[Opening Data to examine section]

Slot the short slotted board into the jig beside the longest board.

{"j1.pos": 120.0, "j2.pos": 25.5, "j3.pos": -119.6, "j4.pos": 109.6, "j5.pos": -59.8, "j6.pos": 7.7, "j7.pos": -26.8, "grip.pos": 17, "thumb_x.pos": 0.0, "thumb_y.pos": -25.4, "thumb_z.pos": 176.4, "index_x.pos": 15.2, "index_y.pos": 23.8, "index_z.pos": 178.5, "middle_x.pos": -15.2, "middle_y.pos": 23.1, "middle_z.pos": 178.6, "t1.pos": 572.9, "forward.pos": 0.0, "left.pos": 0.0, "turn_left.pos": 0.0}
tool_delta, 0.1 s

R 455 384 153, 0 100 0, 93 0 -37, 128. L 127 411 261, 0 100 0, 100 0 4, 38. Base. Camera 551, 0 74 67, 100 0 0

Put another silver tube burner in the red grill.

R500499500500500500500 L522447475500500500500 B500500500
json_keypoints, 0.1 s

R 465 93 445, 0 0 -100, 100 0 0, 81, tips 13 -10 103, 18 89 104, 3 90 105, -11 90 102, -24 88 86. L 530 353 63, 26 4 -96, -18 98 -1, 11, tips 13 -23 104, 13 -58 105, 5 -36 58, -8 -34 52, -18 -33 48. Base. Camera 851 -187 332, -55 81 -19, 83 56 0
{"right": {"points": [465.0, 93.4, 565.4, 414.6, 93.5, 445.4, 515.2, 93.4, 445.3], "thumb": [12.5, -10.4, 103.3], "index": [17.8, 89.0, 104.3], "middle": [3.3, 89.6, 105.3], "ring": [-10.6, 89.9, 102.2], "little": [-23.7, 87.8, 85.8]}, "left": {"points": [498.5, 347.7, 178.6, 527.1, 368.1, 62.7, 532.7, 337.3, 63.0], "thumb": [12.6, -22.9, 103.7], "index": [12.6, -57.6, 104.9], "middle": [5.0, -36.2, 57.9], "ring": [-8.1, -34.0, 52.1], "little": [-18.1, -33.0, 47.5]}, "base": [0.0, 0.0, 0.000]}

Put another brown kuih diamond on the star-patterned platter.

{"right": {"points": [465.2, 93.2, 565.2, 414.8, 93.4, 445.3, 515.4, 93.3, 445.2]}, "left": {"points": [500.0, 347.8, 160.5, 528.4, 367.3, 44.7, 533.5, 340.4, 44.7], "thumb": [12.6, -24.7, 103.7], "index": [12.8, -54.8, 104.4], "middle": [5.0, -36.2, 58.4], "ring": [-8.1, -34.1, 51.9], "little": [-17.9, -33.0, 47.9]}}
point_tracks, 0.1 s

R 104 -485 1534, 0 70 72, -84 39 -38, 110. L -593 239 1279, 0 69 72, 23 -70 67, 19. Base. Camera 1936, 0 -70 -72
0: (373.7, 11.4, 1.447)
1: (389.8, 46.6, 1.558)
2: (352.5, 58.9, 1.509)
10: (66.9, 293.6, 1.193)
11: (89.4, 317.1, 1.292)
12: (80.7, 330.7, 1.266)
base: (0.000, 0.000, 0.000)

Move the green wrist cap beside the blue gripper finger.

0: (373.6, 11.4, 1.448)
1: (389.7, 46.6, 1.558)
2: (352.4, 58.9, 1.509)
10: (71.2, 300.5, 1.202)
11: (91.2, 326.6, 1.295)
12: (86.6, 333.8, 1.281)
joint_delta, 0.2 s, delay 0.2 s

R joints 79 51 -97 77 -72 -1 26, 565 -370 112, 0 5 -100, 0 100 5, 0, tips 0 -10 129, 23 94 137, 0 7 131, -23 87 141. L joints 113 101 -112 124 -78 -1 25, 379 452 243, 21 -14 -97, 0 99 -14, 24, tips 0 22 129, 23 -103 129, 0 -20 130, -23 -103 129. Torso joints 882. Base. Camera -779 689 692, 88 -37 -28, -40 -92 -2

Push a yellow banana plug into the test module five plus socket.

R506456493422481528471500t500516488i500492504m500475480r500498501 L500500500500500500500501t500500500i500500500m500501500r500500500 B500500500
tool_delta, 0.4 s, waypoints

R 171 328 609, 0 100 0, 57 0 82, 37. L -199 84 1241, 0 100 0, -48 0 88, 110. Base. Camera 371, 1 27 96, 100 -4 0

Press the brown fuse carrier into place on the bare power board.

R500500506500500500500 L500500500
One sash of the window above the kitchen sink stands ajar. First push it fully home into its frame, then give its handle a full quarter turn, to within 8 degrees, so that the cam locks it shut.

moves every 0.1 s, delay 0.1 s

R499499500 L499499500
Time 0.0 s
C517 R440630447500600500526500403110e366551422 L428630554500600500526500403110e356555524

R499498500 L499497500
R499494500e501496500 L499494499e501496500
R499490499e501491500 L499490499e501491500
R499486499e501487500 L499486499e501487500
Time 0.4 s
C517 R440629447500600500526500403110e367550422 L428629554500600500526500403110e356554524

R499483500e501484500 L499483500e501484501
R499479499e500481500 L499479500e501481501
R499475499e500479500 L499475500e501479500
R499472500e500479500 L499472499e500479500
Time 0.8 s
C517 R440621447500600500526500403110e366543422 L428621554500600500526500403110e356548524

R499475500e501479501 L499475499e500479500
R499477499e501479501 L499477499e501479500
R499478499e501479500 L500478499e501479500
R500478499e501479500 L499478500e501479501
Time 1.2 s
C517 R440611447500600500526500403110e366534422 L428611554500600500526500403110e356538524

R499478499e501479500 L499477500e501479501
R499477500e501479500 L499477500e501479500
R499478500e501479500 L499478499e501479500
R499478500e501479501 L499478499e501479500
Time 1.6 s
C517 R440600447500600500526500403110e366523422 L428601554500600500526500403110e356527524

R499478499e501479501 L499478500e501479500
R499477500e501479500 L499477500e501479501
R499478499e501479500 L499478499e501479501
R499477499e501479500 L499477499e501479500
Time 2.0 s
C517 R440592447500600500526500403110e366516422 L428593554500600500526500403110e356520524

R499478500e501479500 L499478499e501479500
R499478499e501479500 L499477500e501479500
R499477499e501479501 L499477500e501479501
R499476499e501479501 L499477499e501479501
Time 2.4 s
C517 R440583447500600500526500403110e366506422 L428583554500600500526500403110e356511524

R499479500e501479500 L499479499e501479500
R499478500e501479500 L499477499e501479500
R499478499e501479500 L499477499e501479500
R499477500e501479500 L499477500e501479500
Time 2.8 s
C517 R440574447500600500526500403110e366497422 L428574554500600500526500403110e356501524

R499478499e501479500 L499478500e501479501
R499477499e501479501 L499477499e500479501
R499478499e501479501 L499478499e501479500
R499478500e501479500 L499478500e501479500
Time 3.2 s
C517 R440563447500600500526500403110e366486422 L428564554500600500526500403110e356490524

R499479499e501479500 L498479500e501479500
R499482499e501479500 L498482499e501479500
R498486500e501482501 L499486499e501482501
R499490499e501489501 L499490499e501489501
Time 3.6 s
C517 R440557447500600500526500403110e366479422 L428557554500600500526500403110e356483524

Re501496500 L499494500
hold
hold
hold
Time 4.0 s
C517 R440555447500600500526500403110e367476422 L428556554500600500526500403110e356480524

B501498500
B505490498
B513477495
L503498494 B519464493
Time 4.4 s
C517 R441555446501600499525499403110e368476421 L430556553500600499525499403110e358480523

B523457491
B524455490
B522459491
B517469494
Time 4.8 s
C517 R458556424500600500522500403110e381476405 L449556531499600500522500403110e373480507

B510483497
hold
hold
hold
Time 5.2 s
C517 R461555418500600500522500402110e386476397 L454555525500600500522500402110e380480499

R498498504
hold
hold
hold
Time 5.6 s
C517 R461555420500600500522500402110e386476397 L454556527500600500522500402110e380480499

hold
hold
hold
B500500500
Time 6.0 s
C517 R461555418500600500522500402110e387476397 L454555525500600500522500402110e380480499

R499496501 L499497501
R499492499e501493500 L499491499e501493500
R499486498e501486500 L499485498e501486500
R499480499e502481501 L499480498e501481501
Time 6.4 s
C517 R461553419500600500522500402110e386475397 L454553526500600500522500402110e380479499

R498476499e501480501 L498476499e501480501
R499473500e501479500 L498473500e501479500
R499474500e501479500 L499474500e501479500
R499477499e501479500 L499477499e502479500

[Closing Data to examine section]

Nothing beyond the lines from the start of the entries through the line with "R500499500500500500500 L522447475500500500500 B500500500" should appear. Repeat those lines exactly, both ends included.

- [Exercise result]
Slot the short slotted board into the jig beside the longest board.

{"j1.pos": 120.0, "j2.pos": 25.5, "j3.pos": -119.6, "j4.pos": 109.6, "j5.pos": -59.8, "j6.pos": 7.7, "j7.pos": -26.8, "grip.pos": 17, "thumb_x.pos": 0.0, "thumb_y.pos": -25.4, "thumb_z.pos": 176.4, "index_x.pos": 15.2, "index_y.pos": 23.8, "index_z.pos": 178.5, "middle_x.pos": -15.2, "middle_y.pos": 23.1, "middle_z.pos": 178.6, "t1.pos": 572.9, "forward.pos": 0.0, "left.pos": 0.0, "turn_left.pos": 0.0}
tool_delta, 0.1 s

R 455 384 153, 0 100 0, 93 0 -37, 128. L 127 411 261, 0 100 0, 100 0 4, 38. Base. Camera 551, 0 74 67, 100 0 0

Put another silver tube burner in the red grill.

R500499500500500500500 L522447475500500500500 B500500500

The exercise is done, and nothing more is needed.